Biotech VC trends to watch in 2010 (3)
So what are investors looking for? Here are some suggestions from the experts:
- Datin says there's a high demand for improved drug delivery technology. Boosting the effectiveness of already approved drugs is a no-brainer for investors.
- Interest in molecular diagnostics is heating up. It's one of the most attractive areas because physicians are increasingly demanding test that can tell them which treatments have the best chance of working before expensive medicines are issued. And diagnostics fit well with the healthcare reform efforts. Bloch adds that any technology that improves the efficacy of how care is delivered will be attractive to investors.

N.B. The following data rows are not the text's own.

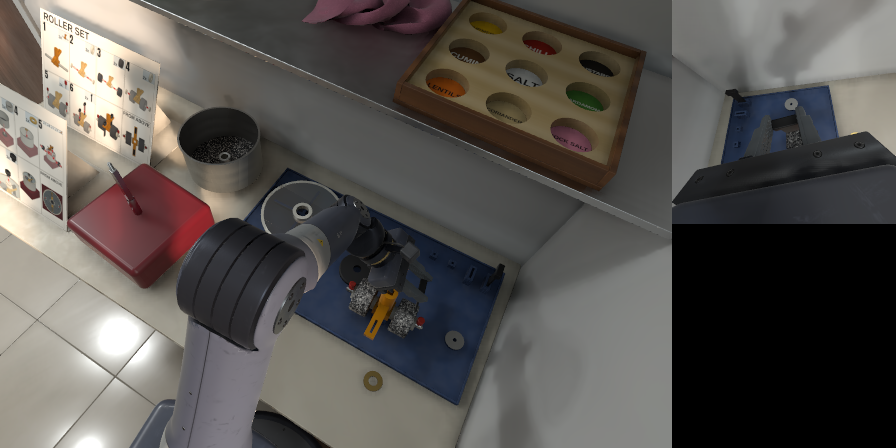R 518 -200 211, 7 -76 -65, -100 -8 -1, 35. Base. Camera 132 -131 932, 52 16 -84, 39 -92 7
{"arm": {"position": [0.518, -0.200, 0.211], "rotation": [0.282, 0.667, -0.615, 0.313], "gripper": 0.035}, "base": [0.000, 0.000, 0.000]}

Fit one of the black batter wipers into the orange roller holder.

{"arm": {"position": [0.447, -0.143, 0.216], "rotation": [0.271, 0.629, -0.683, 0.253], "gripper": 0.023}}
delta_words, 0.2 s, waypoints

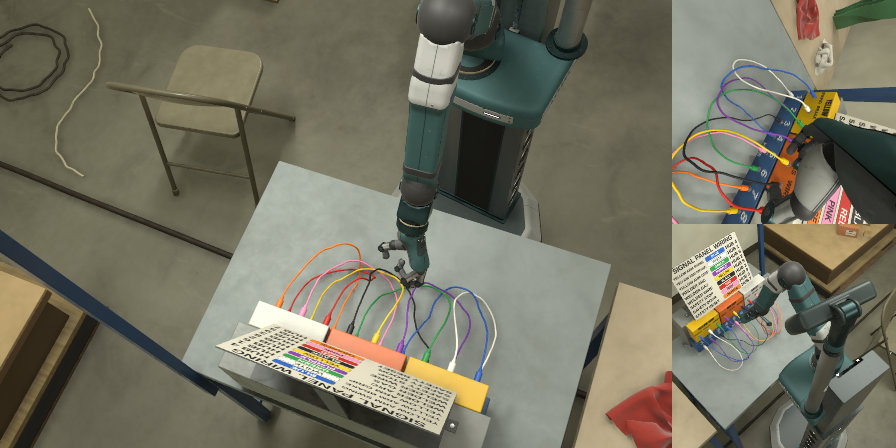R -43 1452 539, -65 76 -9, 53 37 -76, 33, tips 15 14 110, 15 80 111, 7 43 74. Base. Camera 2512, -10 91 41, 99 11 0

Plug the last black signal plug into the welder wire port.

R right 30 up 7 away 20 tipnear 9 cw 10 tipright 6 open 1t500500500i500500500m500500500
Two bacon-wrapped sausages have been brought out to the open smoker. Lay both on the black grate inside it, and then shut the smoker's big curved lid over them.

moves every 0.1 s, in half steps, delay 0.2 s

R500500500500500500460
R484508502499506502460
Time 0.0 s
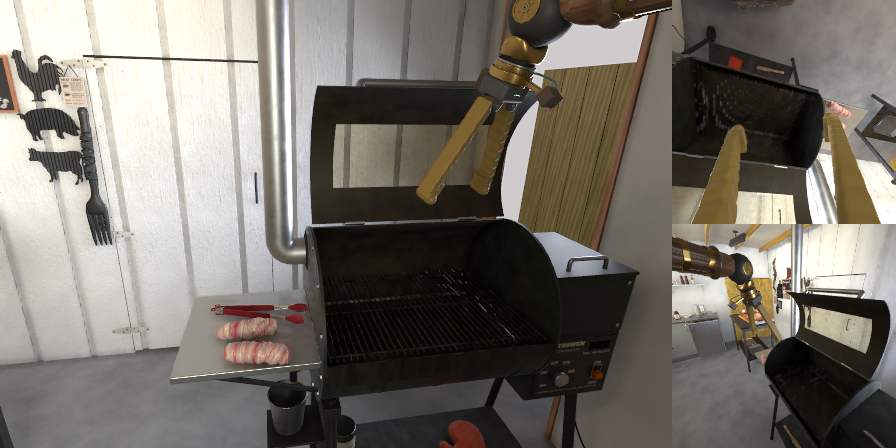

- Regenerative medicine, says Datin, is the next revolution in medicine. It goes beyond just treatment with a drug to completely fixing an illness or condition. Regenerative medicine could totally change the way people receive treatment.
- Infectious disease is another area that's garnered investor attention. Serious, hard-to-treat infections are worldwide problems, and antiviral, antibiotics and vaccines are the most effective measures for creating a healthier population. "We're very interested in broad-spectrum antivirals," notes Bloch, as well as new technologies that can get married up to create oral drugs for infectious diseases.
In addition to specific technologies, VCs are attracted by companies that have a commercial plan, even in the earliest stages of development. "Many venture capitalists have underestimated the commercial side and have gotten burned," warns Bloch. He suggests starting with the terminal value of the drug and working backwards, and carefully figuring in what kind of impact healthcare reform could have on the drug's potential performance in the market.
And finally, if it wasn't clear already, novelty and innovation will always get rewarded. Venture capitalists are being driven to invest in truly disruptive technology which, while risky, is beneficial for VCs as a whole. Says Bloch, "Firms are going back to the roots of venture, which is to take more risk. We're taking big bets on truly innovative products."